Apex hosts MARCH 1000 to spotlight men's mental health
Apex’s MARCH 1000 drew more than 1,000 men to the Town Hall Campus, pairing free food and speakers with a blunt message: ask for help before silence turns dangerous.

Apex’s second MARCH 1000 put a hard question at the center of the morning: why do so many men wait until stress, depression or another mental health struggle gets worse before they speak up?
The answer, organizers suggested, is tangled up in stigma, self-reliance and the habit of handling pain in private. The Saturday gathering at the Apex Town Hall Campus brought together more than 1,000 men for speakers, free food and other activities, with Mayor Jacques Gilbert describing the event as a chance to show up for one another and break the silence around mental health challenges.
The town’s decision to make the event public, free and local gave the message extra weight in a fast-growing Wake County community where work pressure and family responsibilities can leave little room for asking for help early. Rather than treating mental health as something to discuss only in crisis, Apex framed the march as a visible, communal check-in, one meant to normalize conversation before a problem becomes an emergency.

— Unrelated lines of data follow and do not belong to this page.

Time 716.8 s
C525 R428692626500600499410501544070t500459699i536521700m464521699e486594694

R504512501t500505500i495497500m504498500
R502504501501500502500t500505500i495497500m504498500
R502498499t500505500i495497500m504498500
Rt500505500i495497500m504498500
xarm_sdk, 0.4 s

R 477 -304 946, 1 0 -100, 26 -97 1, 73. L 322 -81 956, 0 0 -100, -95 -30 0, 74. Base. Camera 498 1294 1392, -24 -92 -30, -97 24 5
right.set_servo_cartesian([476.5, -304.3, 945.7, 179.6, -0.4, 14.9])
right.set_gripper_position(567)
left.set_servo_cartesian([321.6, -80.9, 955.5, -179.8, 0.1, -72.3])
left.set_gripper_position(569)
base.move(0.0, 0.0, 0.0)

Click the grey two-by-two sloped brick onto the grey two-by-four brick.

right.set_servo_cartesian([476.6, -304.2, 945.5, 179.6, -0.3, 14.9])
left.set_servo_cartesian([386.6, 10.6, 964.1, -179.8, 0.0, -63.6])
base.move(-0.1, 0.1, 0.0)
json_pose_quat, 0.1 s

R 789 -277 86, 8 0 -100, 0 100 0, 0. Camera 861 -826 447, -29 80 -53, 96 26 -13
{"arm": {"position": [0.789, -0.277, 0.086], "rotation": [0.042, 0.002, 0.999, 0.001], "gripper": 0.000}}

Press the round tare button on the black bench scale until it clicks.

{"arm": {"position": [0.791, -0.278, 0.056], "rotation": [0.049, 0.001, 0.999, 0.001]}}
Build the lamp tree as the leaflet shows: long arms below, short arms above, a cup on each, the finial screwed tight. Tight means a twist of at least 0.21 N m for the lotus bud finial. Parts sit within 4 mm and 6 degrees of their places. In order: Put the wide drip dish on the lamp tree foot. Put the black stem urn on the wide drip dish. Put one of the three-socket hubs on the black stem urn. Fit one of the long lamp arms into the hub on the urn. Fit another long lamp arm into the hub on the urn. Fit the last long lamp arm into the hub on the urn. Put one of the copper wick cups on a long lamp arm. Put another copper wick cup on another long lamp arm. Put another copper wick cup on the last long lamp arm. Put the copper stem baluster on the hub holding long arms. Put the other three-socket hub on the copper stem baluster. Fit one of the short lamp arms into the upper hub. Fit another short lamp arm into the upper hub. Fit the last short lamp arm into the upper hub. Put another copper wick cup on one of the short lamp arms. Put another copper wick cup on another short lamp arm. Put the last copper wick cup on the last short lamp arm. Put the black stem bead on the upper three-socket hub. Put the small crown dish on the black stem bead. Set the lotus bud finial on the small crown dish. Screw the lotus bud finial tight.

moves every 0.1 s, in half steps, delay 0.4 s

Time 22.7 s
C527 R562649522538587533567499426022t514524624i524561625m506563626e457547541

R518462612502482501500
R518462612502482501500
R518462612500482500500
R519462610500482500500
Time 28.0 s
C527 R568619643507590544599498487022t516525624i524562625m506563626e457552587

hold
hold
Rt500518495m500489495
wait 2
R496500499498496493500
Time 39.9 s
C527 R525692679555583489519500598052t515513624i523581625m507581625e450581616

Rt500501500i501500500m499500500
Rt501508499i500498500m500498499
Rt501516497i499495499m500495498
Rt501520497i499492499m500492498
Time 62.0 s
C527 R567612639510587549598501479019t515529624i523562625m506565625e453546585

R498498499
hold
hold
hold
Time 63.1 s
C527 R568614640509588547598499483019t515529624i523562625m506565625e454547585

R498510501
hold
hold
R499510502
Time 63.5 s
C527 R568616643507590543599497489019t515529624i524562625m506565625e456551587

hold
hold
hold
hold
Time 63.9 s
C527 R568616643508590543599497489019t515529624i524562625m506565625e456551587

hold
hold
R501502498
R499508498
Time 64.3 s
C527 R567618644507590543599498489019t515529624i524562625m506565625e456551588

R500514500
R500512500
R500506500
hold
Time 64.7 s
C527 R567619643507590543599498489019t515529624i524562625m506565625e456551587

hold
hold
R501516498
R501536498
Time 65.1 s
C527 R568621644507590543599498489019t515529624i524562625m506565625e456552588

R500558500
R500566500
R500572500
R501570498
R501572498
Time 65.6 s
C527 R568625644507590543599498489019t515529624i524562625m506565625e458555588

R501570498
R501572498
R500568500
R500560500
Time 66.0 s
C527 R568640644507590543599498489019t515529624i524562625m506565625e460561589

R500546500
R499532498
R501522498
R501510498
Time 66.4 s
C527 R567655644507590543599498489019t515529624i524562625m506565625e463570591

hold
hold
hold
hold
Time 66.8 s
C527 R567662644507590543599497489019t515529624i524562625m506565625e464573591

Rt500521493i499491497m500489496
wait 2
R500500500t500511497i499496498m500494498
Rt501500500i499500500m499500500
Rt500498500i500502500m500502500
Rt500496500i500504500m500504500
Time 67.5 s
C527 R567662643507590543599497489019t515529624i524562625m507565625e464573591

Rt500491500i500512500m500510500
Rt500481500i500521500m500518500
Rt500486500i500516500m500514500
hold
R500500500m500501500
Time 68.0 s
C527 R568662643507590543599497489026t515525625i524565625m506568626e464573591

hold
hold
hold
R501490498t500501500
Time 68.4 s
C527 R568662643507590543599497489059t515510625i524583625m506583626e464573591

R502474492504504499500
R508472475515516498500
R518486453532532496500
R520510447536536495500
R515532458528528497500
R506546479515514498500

Gilbert, who is serving a 2023-2027 term and previously retired as a captain with the Apex Police Department, has made community engagement a visible part of his time in office. His “In the Community” town hall series began in 2025, and the MARCH 1000 fit that broader approach by turning a public event into a direct outreach effort.
The town already has another built-in resource for residents who need support. Apex’s Crisis & Advocacy Response Team, known as CART, connects people with mental health or substance misuse help. A community member can call the non-emergency number for a referral or walk into the Apex Police Department and ask to speak with the crisis counselor or a CART member.
The local push comes as wider state and national data continue to show the cost of delay. The UNC Men’s Health Program and Carolina Demography released North Carolina’s first Men’s Health Report Card in 2024 to highlight disparities affecting men. Nationally, the National Institute of Mental Health says men are less likely than women to have received mental health treatment in the past year, and men are more likely to die by suicide. The agency also notes that earlier treatment can be more effective.
For men in Apex and across Wake County, that makes the next step clear. If someone is struggling, help is available now through CART, the Apex Police Department and the 988 Suicide & Crisis Lifeline.